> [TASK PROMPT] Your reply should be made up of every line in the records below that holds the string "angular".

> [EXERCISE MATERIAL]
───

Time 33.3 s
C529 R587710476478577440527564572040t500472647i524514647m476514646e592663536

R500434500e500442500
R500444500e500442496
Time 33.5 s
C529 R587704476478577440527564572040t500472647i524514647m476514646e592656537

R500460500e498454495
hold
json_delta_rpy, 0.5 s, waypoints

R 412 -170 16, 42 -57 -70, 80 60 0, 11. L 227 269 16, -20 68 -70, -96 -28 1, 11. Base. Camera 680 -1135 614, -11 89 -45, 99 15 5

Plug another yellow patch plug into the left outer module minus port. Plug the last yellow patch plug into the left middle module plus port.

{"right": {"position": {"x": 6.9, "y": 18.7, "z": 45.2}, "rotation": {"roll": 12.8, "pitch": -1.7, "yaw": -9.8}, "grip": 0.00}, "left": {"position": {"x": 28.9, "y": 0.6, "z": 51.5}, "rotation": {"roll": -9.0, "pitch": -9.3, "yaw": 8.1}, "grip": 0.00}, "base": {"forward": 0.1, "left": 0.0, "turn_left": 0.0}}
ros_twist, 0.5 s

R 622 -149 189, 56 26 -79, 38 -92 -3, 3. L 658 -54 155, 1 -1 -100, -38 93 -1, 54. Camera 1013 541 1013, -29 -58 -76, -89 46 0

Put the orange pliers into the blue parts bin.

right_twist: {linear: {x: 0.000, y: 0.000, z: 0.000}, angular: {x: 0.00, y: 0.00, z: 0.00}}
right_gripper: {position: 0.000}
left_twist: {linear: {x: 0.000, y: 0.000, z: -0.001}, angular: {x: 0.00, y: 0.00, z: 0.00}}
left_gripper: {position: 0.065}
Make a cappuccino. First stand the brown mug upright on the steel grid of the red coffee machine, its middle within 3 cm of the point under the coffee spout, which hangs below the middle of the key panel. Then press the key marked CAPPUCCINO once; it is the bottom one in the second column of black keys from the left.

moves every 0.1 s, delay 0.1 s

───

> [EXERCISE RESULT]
right_twist: {linear: {x: 0.000, y: 0.000, z: 0.000}, angular: {x: 0.00, y: 0.00, z: 0.00}}
left_twist: {linear: {x: 0.000, y: 0.000, z: -0.001}, angular: {x: 0.00, y: 0.00, z: 0.00}}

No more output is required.